In time, and with the support of therapy, you will just notice – even record – helpful events. You will identify changes that appear to transform you and your life.
Things therapy can bring to you
Little can be guaranteed, I’d hope therapy could enhance your curiosity. How can you create novel experiences – some unexpected – without curiosity?
I’d want therapy to promote a more positive outlook in your life and the opportunities facing you, as well as an acceptance of what is achievable and not achievable.
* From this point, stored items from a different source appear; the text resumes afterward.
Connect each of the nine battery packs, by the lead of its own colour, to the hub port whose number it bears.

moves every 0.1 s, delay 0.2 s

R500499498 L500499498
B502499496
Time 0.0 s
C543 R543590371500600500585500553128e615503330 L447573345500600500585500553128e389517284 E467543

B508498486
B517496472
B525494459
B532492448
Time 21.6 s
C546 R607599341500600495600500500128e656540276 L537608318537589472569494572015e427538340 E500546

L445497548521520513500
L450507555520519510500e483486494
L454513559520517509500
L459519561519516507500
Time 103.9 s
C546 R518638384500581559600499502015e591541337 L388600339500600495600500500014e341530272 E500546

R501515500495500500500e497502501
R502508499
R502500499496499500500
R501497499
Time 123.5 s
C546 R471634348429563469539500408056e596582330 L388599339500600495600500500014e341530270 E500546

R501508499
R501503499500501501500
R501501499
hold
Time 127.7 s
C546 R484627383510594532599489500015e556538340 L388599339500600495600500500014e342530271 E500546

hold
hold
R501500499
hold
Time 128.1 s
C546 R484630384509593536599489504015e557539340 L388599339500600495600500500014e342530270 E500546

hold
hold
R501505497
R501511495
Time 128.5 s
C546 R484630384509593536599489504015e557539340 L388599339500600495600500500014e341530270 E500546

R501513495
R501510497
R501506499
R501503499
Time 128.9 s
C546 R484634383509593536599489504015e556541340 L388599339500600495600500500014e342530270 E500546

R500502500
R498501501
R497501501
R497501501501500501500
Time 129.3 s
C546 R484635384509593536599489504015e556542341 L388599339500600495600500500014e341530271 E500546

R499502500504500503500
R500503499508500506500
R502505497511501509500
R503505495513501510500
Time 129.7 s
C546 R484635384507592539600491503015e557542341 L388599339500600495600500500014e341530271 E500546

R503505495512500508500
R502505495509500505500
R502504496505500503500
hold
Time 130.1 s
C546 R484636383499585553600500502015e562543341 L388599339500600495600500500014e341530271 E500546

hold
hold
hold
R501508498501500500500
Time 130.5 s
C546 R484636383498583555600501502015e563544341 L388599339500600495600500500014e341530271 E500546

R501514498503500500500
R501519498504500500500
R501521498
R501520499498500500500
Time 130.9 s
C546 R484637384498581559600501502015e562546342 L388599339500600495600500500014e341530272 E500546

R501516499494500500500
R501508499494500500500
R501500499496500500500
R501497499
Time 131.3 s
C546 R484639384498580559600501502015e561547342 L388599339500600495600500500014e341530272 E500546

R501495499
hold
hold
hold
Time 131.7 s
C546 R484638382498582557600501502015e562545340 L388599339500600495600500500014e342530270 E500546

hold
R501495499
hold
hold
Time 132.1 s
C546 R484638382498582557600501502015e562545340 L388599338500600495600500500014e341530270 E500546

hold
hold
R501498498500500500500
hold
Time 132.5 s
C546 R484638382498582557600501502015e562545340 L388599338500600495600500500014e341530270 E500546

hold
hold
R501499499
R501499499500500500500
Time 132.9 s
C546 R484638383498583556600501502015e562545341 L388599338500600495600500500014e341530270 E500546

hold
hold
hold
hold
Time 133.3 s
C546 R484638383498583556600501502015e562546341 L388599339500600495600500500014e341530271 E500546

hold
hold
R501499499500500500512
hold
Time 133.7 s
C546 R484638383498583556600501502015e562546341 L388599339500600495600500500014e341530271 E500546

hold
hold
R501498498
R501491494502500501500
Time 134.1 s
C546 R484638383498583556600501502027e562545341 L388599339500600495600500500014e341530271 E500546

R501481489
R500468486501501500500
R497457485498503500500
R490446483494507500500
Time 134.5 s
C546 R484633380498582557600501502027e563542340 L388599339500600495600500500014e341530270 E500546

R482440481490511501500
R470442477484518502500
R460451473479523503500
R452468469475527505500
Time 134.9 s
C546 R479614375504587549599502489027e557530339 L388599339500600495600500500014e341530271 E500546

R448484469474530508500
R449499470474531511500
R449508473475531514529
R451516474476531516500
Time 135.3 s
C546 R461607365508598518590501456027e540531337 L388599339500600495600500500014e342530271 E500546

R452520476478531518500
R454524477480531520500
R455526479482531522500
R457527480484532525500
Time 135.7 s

What other changes can arise from therapy:
- Change in the sense of self, a stronger, positive sense of self (who we are).
- New awareness of experiences; in the body, relating to the emotions or behaviour of ourselves and others.
- Recognition of hope, or finding reason to hope.
- Acquisition of specific new skills through practice, e.g. affect regulation or thought stopping.
- Changes in specific behaviour, whether in work, within the family or friendship network.
- Recognition of an action or a feeling that appears to be getting worse and growing confidence in our ability to ‘look it in the eyes’.
- Changes in the quality of relationship between ‘client’ and therapist over time.
…. and what do we know about therapists and clients that get these ‘better’ results?
Qualities in professionals that can therapy work
The following helpful experiences have been reported in research as helping get results:
- engaging in mutual collaboration with you.
- stay ’emotionally present’; that is, saying what I feel, now.
- sustain a feeling of autonomy in yourself.
- remain open to reflection on who they are and what your relationship is now.
- fosters your ability to explore significant relationships in a problem-oriented manner.
- takes personal responsibility and knowing what is theirs, and what is yours.
- able to demonstrate the skills of letting go of the past, yet still knowing their past.
- able to convey a sense of being ‘understood’.
Then, can you both put this together in your relationship to:
- generate a positive relationship; that is, be a person, without being intrusive;
- foster awareness and understanding of ourselves and our environment;
- demonstrate a nurturing or empathic response;
- self disclose without hogging the floor;
- be facilitative – that is, make things happen;
- be helpfully re-assuring – a ‘safe pair of hands’;
- be empowering of themselves and others;
- give consistent feedback, one to another; and
- help to identify problems that are around and changes that are occuring.
….. then this is evidence of progress and effective work. Please bear in mind that all this includes loving confrontation – that is, the ability to speak plainly without giving or taking offence. As folk who know me, I have self-disclosed the ability to be ‘gobby’ and I ask to be told when that quality gets in the way of our work.
Research has emphasised that therapist friendliness, positivity and light humour can make an important difference. A key quality, know for years, is the ability of therapists to remain non-judgmental. Without that quality, it is difficult to disclose or open up to another person.
Frfom my point of view, a good client and a good therapist know how to step outside the Window of Tolerance and to keep on the scenic route most of the time.
A Safe Experiment
Turn to this page, and print of a picture of the face I provide.
Fill the page with your own preferences for the ideal therapist. Do not edit your thoughts in the first place.
CONSIDER: when you consult a potential therapist, to what extent do they fulfill your requirements?
CONSIDER: To what extent do you need to revisit your requirements in order to negotiate a working relationship; a good alliance with some-one who can help you change.